The middle third is somewhat difficult bearing the similarities it did to 1980's computer games and virtual reality with shades of the 1999 film 'The Matrix'. It faltered somewhat for me in this section, though I did like the concept of "Pedesis" which is brought in at this stage.

Though I have seen criticism of the ending and expected something awful I was blown away by it. Whilst looking back near the beginning of the book after completion, I noticed a foreshadowing that I had not done on the first read. This book is ABSOLUTELY a novel which bears re-reading, not least for its philosophical and theoretical concepts which are worth further exploration. I read Paradise Lost about a year ago, and this book along with others I have read this year including Mirror, Mirror and The Vintner's Luck has clearly taken some inspiration from Milton's epic poem. I think once you've read a classic like Milton you start to see his impact everywhere. I loved the ending, loved it, and would argue down and defend it against detractors.

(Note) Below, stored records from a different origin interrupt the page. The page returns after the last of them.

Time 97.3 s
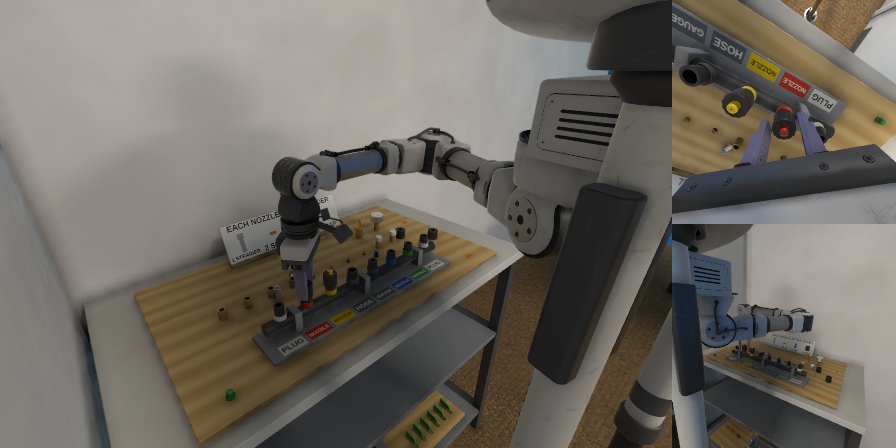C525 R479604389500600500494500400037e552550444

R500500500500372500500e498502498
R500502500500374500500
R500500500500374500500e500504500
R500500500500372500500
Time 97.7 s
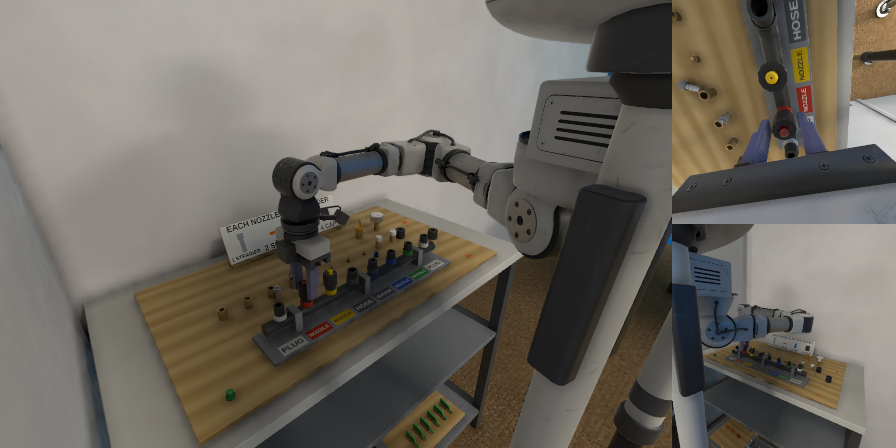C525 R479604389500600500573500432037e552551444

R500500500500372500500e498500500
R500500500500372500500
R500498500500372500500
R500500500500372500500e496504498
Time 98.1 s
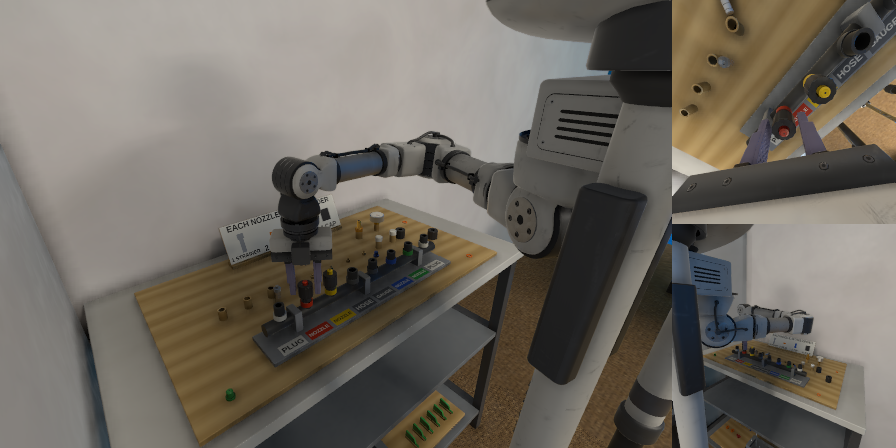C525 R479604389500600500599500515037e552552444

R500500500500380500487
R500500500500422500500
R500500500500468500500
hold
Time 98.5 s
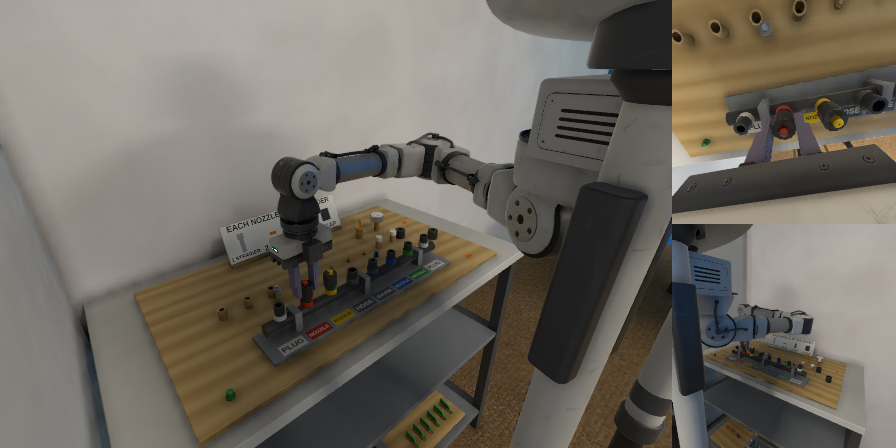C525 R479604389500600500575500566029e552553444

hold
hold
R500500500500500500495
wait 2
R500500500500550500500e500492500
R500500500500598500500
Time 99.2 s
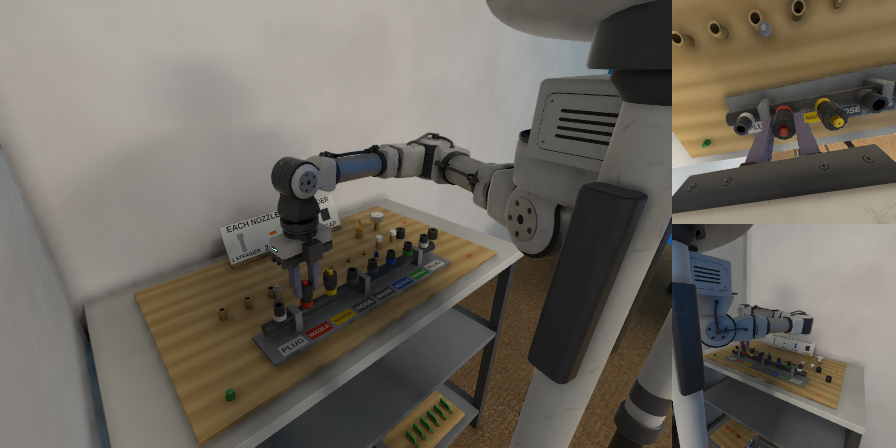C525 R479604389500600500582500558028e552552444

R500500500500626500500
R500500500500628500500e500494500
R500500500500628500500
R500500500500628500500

Responses to The End Of Mr Y are very clearly polarised and I would say that this is a book you will either fall in love with or detest, fortunately I am of the former camp. And though reader responses to Thomas's other novels 'Popco' and 'Our Tragic Universe' are equally polarised I look forward to reading them with serious enthusiasm.

For me this is a Read This: 10/10 book, but I have the objectivity to recognise that for some people this book may be the exact opposite.